As we grew older TV ceased to lose its novelty and charm. It was just there in the corner of the room like a goldfish or picture, although I still have fond memories of the monotone voice that read out the football results on Grandstand and the game we played predicting what score came next based on its cadences.
At some time in the next decade I drifted away from TV. When I returned in the mid 1990s it was a curiously different creature from the one I had grown up with. The feeling was mildly disconcerting. It was as if I had been going into the garden to feed a reliable but unaminated pet rabbit every day for a decade, only to notice one day it had grown green tusks.
For me the green tusks of reality TV first arrived in the form of Changing Rooms. The plot was simple. Take two sets of neighbors who are good friends, add garish paint, some MDF, a ridiculous fop with a name like Llewelyn-Bowen and get them to decorate each other's homes, resulting in neighbors who weren't such good friends.
The other reality TV show that I first noticed was Airport, a fly-on-the wall about Heathrow airport. I was suspicious from the outset. I'd spent long enough hanging around Heathrow Airport waiting for delayed flights to not want to watch this kind of thing as a leisure activity.
My cynicism did little to arrest the forward march of reality TV.
About 10 years ago I attended a lecture by Peter Bazalgette a TV executive who outlined the vast popularity in Holland of a show in which random people were put in a house and eliminated by public vote. Bazalgette explained audience numbers peaked when two housemates had sex, which equated on the small screen to two grainy figures wriggling around in a sleeping bag.
The scene was set for Big Brother and the rest is history. I have lost track of how many tedious series of Big Brother have been filmed or the cast list of desperate wannabes the show has enabled. But by hanging on every action of these characters the media has transformed them into vacuous celebs who are famous for being famous.
Characters like Jade Goody made being talentless a talent. And they lived and died in the glare of tabloid TV.
Today I have more than 30 channels on a basic cable package in the US. I can surf them for hours without finding anything I have a remote interest in watching.
Reality TV is TV whether it's Wife Swap, the real housewives of whatever place you can think of, the Kardashians, The Osbournes, Hulk Hogan's daughter, men who catch crabs in cold places or men who force themselves to eat enough food to feed an African village for a week for a certificate.
And Bazalgette's monster has spawned in a way Frankenstein's never did. You can vote on America's best model, singer, dancer, cook. Surely America's top snail racer or sewage technician will soon be a mere lazy flick of a channel away.
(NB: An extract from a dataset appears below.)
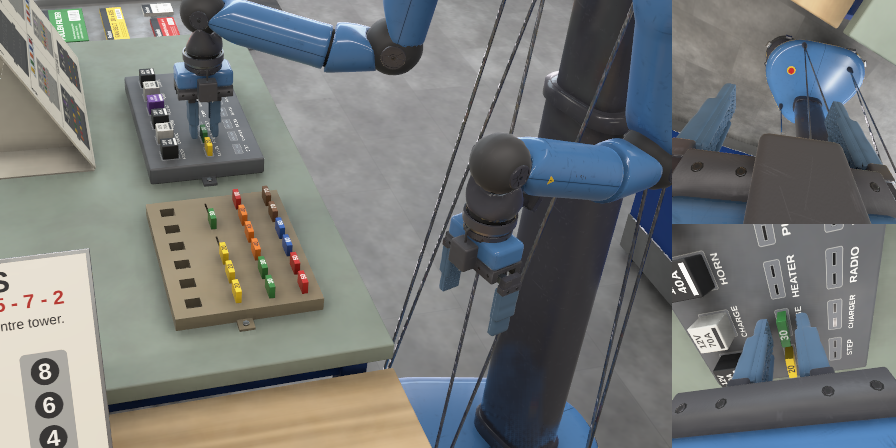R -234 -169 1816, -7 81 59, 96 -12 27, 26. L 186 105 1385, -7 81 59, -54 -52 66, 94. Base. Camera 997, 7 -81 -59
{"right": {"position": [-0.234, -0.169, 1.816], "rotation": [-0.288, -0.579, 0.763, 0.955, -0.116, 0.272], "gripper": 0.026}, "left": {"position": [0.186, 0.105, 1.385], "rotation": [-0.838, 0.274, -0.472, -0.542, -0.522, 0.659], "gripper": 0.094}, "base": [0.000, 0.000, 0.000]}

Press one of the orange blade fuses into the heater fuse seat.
Meanwhile I'm a Celebrity Get Me Out of here is in its umpteeth series on British TV and the soiled underwear of dozens of minor celebrities we had forgotten about is being paraded across the tabloids. TV has surely reached a parlous state when the departure from the show of Jordan, a woman famous for her gravity defying breasts, and I can't think what else, causes the viewing figures to plummet by two million.
If this isn't bad enough plans are now afoot to make the bushtucker trials, the stomach churning tasks the D-listers endure in I'm A Celebrity, such as eating kangaroo testicles and witchetty grubs, the centrepiece of new prime-time series.
Stateside our obsession with celebrity shows few signs of abating. In Colorado a father apparently pretended his son had floated off in a hot air balloon to raise publicity for a reality TV show he had pitched named The Science Detectives.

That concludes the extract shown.